Lattices: 3D arrangement of oppositely charged ions held by ionic bonds 

• Every cation is bonded to every anion near it

Formula Units: gives the ratio of various types of atoms in an ionic compound

Writing Formula Units

1. Determine the charges of the ions 

2. Place the cation first 

3. Use criss-cross method 

   1. Charge of the cation becomes the subscript of the anion, and vice versa

2. For polyatomics, include parentheses if writing a subscript

4. Simplify to the lowest multiple 

   1. Example: Mg2O2 becomes MgO

Covalent vs. Ionic

Similarities:

• Forms from electrostatic forces 

Naming Binary Ionic Compounds

1. Metal (cation) goes first

2. Cation’s full name (e.g sodium, aluminium)

3. Followed by anion’s name in -ide form (e.g oxide, fluoride)

Transition Metals 

• Charge will be given (not consistent)

  • If given a formula unit: find charge by seeing which value would make the charges balance 

  • E.g FeCl3 – Iron (transition metal) & chlorine (1- charge); there is 1 iron and 3 chlorine atoms, so the charge of 3 chlorine atoms must equal the charge of 1 iron atom. 1*3=3, so the iron in this compound has a charge of 3+. 
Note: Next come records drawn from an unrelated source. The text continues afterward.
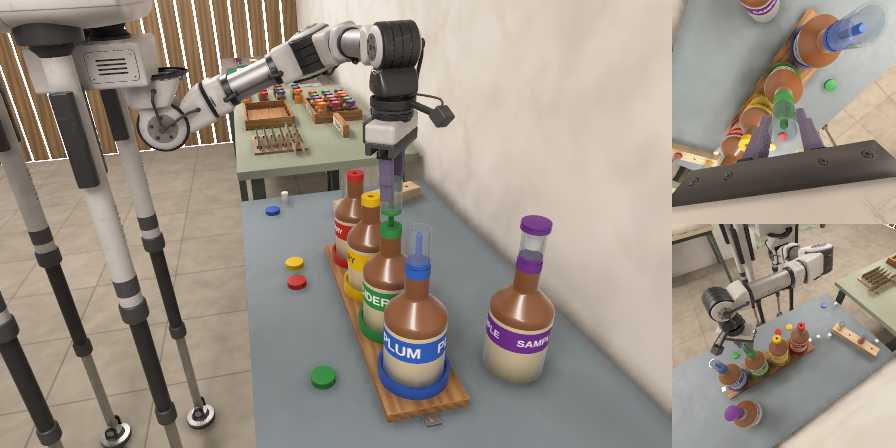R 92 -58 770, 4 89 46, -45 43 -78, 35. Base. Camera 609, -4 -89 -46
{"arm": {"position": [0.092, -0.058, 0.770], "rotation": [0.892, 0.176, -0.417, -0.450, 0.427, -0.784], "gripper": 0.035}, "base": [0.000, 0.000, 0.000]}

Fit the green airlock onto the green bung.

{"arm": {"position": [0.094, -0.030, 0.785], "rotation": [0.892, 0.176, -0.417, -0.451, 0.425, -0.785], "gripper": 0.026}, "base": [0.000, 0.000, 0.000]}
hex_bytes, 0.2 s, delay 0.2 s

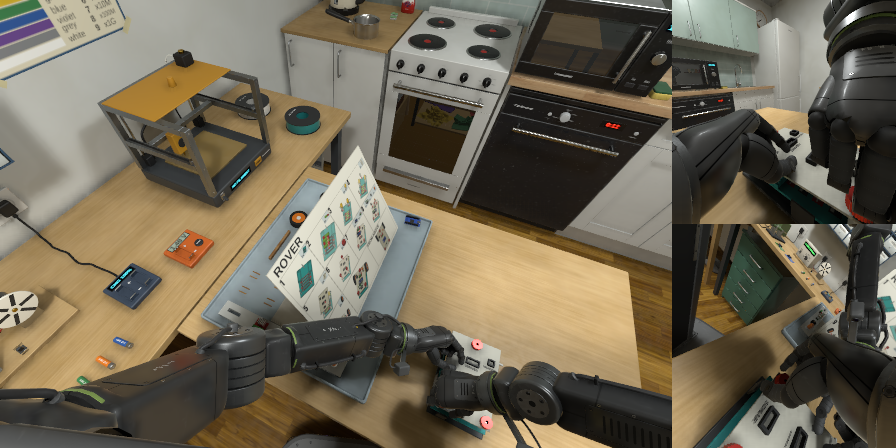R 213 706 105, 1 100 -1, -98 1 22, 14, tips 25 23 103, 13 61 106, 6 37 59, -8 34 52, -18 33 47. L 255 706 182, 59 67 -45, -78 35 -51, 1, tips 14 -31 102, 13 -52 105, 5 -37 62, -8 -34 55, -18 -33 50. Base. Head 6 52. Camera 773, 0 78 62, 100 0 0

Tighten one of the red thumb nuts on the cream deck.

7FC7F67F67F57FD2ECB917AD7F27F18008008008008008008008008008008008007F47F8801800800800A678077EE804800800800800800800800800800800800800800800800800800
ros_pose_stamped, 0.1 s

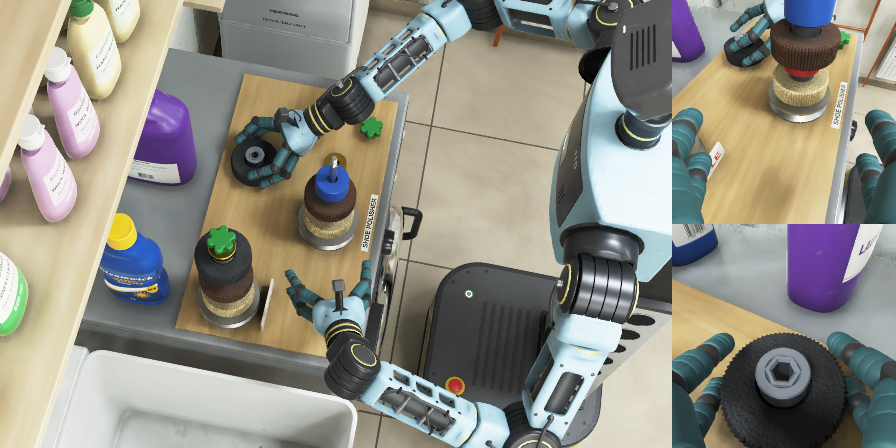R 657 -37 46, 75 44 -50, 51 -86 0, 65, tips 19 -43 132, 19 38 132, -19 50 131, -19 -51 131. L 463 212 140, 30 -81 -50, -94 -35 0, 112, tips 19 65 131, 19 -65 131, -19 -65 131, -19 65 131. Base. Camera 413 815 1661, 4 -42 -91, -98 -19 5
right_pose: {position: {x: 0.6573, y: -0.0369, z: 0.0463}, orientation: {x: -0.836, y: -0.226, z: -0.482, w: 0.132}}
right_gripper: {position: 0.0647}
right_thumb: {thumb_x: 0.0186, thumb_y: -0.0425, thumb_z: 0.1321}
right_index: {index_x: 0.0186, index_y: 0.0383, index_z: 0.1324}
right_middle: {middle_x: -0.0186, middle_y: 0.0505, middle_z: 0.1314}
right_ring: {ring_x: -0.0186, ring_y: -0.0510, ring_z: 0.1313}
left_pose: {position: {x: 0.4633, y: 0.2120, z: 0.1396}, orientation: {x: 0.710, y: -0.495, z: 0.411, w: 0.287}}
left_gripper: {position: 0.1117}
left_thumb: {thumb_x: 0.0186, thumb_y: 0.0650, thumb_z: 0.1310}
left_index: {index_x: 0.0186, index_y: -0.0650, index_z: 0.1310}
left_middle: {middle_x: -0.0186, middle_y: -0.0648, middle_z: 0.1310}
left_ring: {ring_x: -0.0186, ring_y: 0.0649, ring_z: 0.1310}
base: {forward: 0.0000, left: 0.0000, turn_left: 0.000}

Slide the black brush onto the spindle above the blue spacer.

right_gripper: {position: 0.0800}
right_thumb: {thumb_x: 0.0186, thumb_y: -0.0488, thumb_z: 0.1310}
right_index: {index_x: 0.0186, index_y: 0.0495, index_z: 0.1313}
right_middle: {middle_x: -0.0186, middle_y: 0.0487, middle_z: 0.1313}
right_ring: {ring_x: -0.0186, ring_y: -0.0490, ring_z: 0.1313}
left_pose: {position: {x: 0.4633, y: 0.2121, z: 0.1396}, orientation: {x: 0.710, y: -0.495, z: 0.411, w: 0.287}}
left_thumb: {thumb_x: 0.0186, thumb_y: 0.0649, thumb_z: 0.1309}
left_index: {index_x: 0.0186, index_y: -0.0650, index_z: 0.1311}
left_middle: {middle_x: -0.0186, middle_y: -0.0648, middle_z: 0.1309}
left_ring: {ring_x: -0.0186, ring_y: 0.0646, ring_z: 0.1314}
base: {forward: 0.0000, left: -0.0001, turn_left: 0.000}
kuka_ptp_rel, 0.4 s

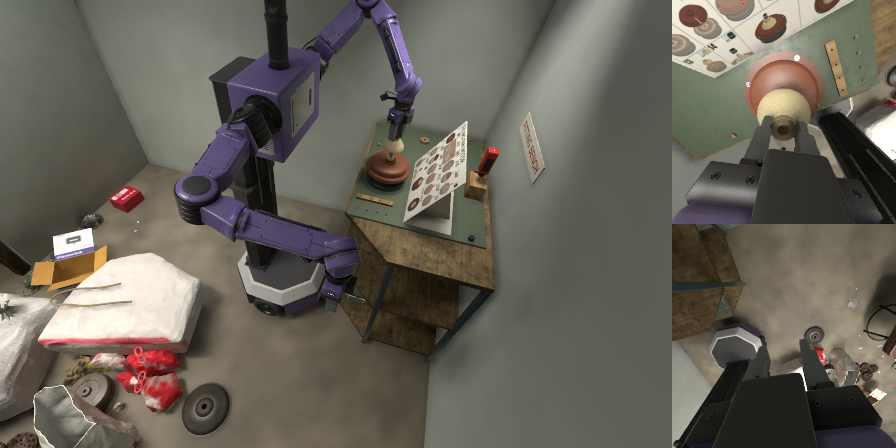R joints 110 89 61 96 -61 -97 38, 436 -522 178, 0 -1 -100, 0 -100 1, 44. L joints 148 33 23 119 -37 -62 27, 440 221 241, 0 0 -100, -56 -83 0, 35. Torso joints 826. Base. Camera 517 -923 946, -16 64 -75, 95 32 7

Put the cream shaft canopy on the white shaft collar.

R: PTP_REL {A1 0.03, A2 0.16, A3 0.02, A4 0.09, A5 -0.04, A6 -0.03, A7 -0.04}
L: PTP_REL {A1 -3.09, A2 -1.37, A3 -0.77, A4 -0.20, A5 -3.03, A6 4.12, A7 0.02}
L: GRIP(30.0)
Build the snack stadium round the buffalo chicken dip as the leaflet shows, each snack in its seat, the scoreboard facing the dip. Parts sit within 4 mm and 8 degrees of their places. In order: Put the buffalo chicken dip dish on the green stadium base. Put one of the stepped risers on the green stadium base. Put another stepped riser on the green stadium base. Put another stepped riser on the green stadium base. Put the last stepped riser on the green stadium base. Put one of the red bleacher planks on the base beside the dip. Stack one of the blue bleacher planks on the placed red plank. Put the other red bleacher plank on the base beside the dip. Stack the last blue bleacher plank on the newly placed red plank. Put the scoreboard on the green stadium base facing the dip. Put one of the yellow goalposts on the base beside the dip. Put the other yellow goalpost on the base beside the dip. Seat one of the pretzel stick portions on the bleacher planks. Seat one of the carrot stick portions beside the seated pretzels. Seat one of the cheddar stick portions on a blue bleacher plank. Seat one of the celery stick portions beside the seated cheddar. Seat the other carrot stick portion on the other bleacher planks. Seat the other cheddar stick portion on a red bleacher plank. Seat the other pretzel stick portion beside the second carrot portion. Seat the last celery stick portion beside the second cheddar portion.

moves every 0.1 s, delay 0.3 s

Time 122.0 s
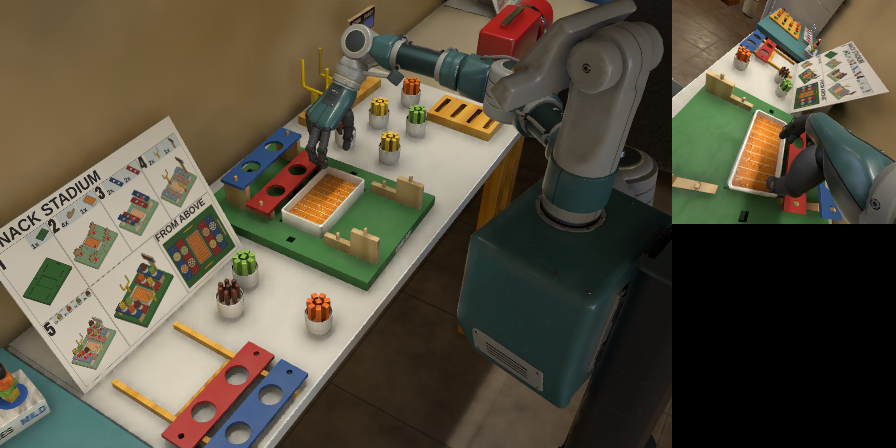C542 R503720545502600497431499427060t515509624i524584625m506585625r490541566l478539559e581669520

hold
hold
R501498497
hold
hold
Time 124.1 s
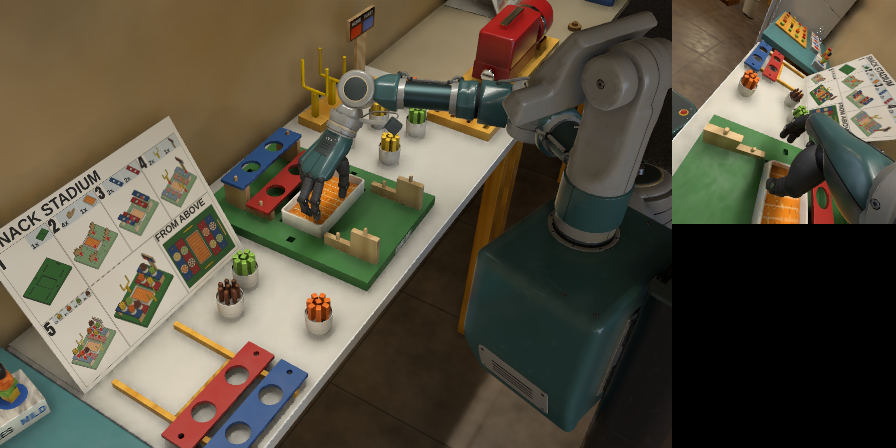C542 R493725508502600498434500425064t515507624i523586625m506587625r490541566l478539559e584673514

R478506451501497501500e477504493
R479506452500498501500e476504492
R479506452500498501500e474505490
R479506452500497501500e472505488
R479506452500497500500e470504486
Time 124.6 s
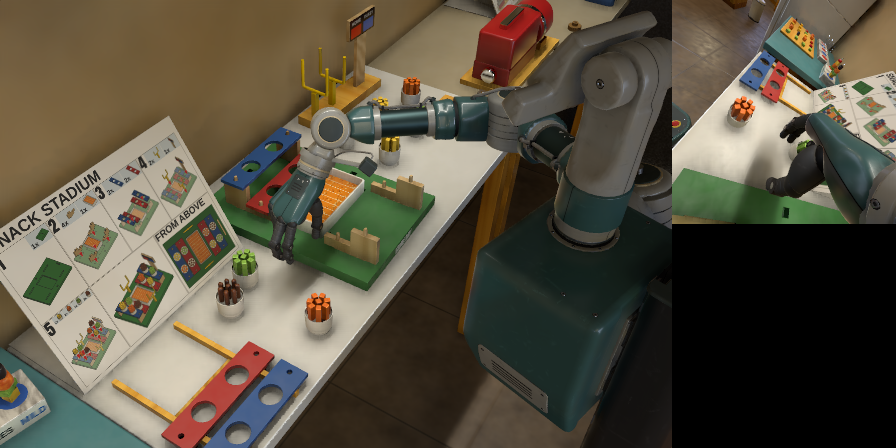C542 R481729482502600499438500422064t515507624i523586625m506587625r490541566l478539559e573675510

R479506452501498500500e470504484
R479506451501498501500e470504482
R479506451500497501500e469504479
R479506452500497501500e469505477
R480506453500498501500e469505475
• Comes first, because they are metals (cations)

• Add roman numerals in parentheses to indicate their specific charge 

  • Iron (III) chloride; Lead (II) oxide

Polyatomic Ions

• If cation (positive), comes first

• If anion (negative), comes second

• State full name for all polyatmoic ions (e.g nitrate, phosphate)

Examples

1. Lead (II) sulfite — PbSO3

2. Iron (III) oxide — Fe2O3

3. Re(NO2)3 — Rhenium (III) nitrate

Ionic Bond Strength 

Ionic bonds are held by electrostatic force (attraction between two opposite charges), so Coulomb’s Law applies. More force means stronger bonds (directly related). 

Factors Affecting Ionic Bond Strength:

(involves charge & distance)

Ion Charge: directly related to bond strength

(greater charge, greater force)

Ion Size: inversely related to bond strength

(greater size, greater distance, weaker force)

Lattice Energy

The energy required to break all of the bonds in a lattice (all the ionic bonds)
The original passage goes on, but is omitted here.